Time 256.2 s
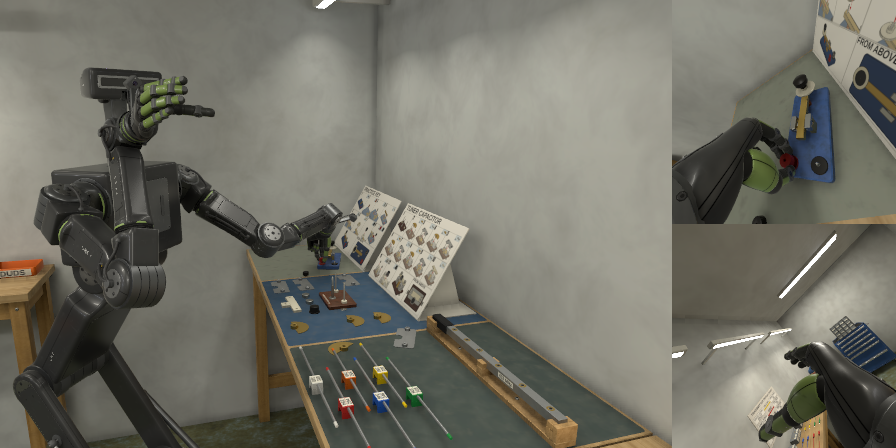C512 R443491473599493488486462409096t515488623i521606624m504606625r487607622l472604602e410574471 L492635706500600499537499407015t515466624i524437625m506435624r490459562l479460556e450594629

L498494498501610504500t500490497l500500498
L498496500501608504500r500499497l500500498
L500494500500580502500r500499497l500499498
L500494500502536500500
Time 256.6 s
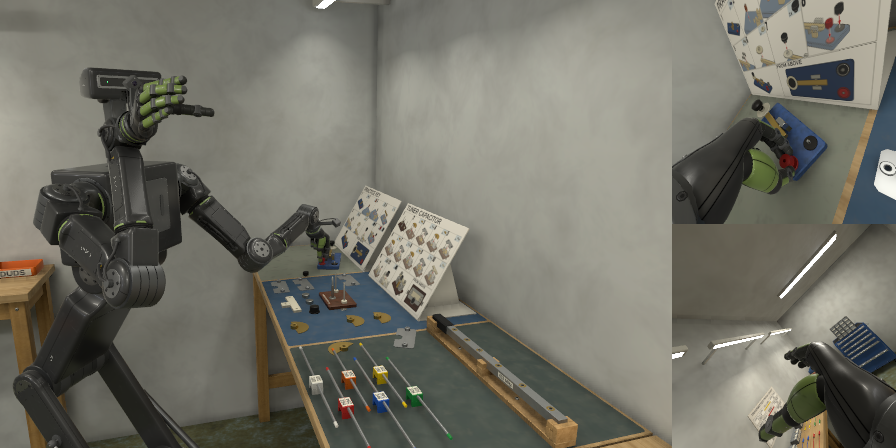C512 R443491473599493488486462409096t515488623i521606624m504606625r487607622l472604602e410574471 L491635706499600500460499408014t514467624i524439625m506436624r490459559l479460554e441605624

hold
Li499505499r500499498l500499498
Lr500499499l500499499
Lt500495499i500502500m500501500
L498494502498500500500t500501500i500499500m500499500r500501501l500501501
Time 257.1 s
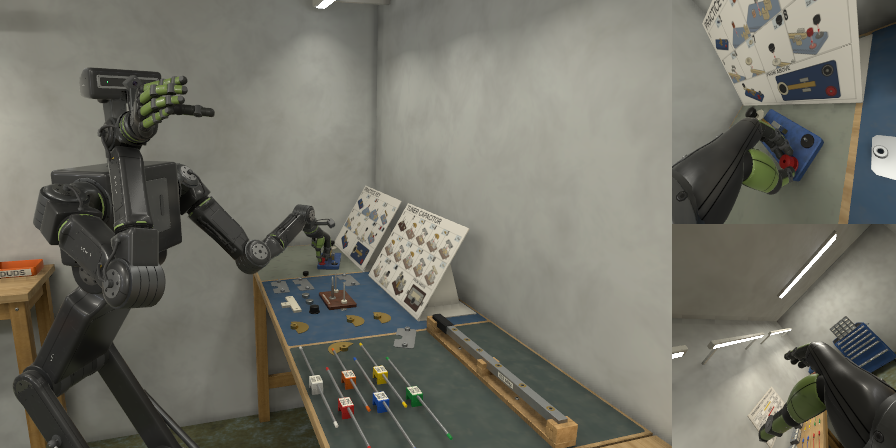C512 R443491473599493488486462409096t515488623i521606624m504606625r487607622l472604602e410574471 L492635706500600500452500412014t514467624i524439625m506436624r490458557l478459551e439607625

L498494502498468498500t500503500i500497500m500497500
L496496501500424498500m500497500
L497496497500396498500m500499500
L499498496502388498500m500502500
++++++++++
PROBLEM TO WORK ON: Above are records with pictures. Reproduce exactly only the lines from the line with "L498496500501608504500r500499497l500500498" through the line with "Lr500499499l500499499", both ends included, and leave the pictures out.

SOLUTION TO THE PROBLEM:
L498496500501608504500r500499497l500500498
L500494500500580502500r500499497l500499498
L500494500502536500500
Time 256.6 s
C512 R443491473599493488486462409096t515488623i521606624m504606625r487607622l472604602e410574471 L491635706499600500460499408014t514467624i524439625m506436624r490459559l479460554e441605624

hold
Li499505499r500499498l500499498
Lr500499499l500499499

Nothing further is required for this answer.